Number nine was the second issue in a two-part story dealing with the death of Hick Elmdales. The eighth issue opens with a scene in which Biz accompanies Hick to the doctor the day he learns he’s got the sarcoma skin cancer and tracks the six weeks up until Biz heard the news of his death during her performance at The Farm. Issue nine opens with the wake. The hundreds of mourners are represented by her trademark chips and fragments, cracked pieces, shards of figurative black against the white page, masklike faces and perversely rudimentary figures further dissembled by the intrusive background drawn in the same manner. The comic was riveting and dizzying, and to learn Biz’s interpretation of the wake made the ends of our fingers tingle. As we flipped the pages, the sometimes inscrutable images, always beautiful and complex and perfectly executed, were eased along by the diary entries broken up into the captions at the tops and bottoms of each panel.
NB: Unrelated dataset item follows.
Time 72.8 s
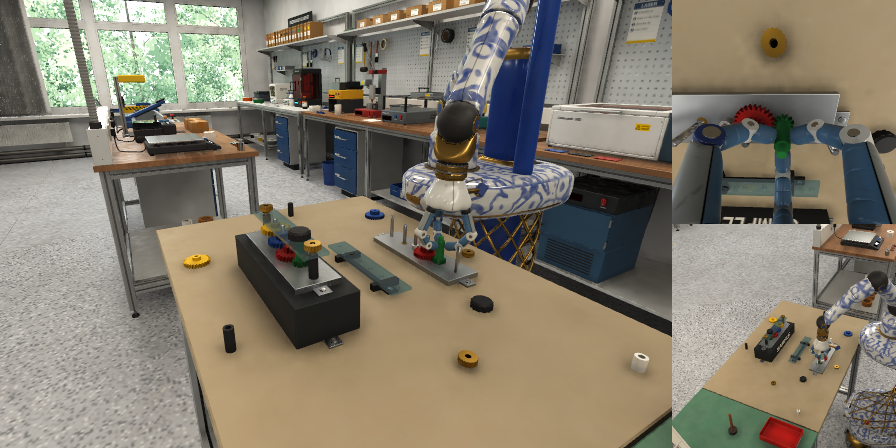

Sometimes poetic, sometimes raw, always honest, Biz’s prose was not in the exact voice Biz spoke in—her writing amplified and filled in what her body language supplied in conversation. The entire genius was present in these pages, that shapeshifting free spirit roamed these pages, these pages made our mouths go dry and our cheeks hot. The middle of the comic gave us shivers, a breathtaking splash page across the staples featuring Jonjay’s return to No Manors. The dead communicate through the living, wrote Biz in the only caption to appear on that two-page spread. Black on white, the drawing looked like a massive tableau in stained glass, nonexistent colours vibrating in front of our eyes in optical illusion. As we read these scenes, the same insecurities came hurtling back to us in waves of nausea. It wasn’t so long ago that that feeling of homelessness, and it hit us hard a second time, of belonging temporarily, it made our stomachs sink like heavy sacks of lead into our bowels, thinking back to that night. We held our breath for minutes on end as we stared into every panel, then inhaled like swimmers about to go deepsea diving as we let ourselves be taken into her version of the wake.